Memórias de hortênsias e jasmim
Maria abriu a custo a porta e entrou sorridente. Finalmente chegara Janeiro, trazendo no regaço o cheiro doce e harmonioso dos jasmins. O tempo melhorara, embora nunca se estivesse livre dum temporal e de um súbito arrefecimento, pois o clima era recheado das mais inesperadas surpresas, o mesmo sucedia, sempre ouvira dizer, com o da sua ilha natal, localizada nos Açores, semeada no oceano Atlântico. Partira de S. Miguel, no regaço de sua mãe, com apenas quatro anos e regressara lá duas ou três vezes, para reviver o azul do mar, o verde ímpar das encostas e a beleza perfumada das hortênsias.
Arrastada pelas malhas que a diáspora tece, viveu nos Estados Unidos até ao final da adolescência, para depois rumar a sul com a família e se fixar em Montevideu.
Gostava de passar o primeiro mês do ano naquela casa, perto da tranquila La Paloma, onde os filhos haviam passado infâncias felizes, antes de o fantasma da ditadura militar lhe ter desmembrado a família.
Aquele era o seu reino de memórias onde se julgava capaz de reviver o passado e segurá-lo entre os dedos, antes de se esvair como a areia duma ampulheta. Era o lugar para onde confluíam todos os sentidos da sua vida, que por vezes chegava a achar sem sentido…
Apesar de já se ter reformado (era professora de Literatura), acabava por passar quase todo o ano em Montevideu e só em Janeiro, quando a cidade «encerrava» para férias, decidia deixar para trás as angústias que a idade e a vida lhe iam servindo, para passar algumas semanas consigo própria, longe de tudo e de todos.
Primeiro, haviam saído os filhos de casa e do país, depois o marido partira para sempre, para a definitiva e eterna morada.
Era no seu apartamento solitário em Pocitos, com vista para a Rambla, que passava a esmagadora maioria do seu tempo.
Um dos seus prazeres favoritos – e dos poucos que a proximidade dos setenta anos não lhe havia roubado – era o de fazer longas caminhadas junto ao rio da Prata.
Evitava sempre que possível a vida sedentária, fazia questão de se manter activa, enquanto as forças lho permitissem. Tinha horror às consequências da velhice. A ideia da decadência e o fantasma da dependência mergulhavam-na num verdadeiro abismo sempre que se lhe assomavam ao espírito.

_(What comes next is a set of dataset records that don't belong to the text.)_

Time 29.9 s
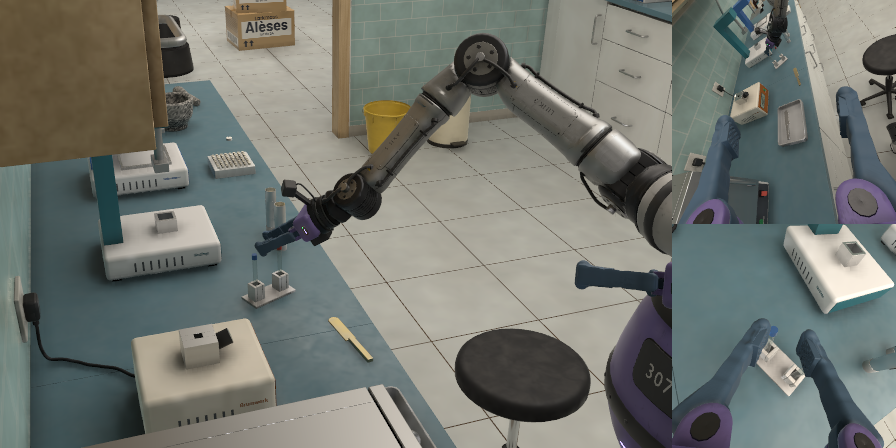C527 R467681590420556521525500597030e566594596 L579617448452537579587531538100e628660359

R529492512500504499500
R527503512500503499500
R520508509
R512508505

Aproximou-se da mesa e limpou a fotografia empoeirada: havia sido tirada aos dois filhos no último Verão em que a família estivera toda reunida. Que alegre havia sido essa estação! Depois abateu-se sobre eles o fantasma da ditadura, quando corria o ano de 1973. Os filhos eram jovens dinâmicos, com um imenso poder de iniciativa e com uma ânsia tremenda (típica dos vinte anos) de transformar o mundo, o país. Por isso, só tinham encontrado uma forma de escapar à hedionda teia que começara por envolver a vizinha Argentina e cruzara poucos meses depois o Rio da Prata. O exílio era a única forma de salvação, de sobrevivência. Ambos partiram.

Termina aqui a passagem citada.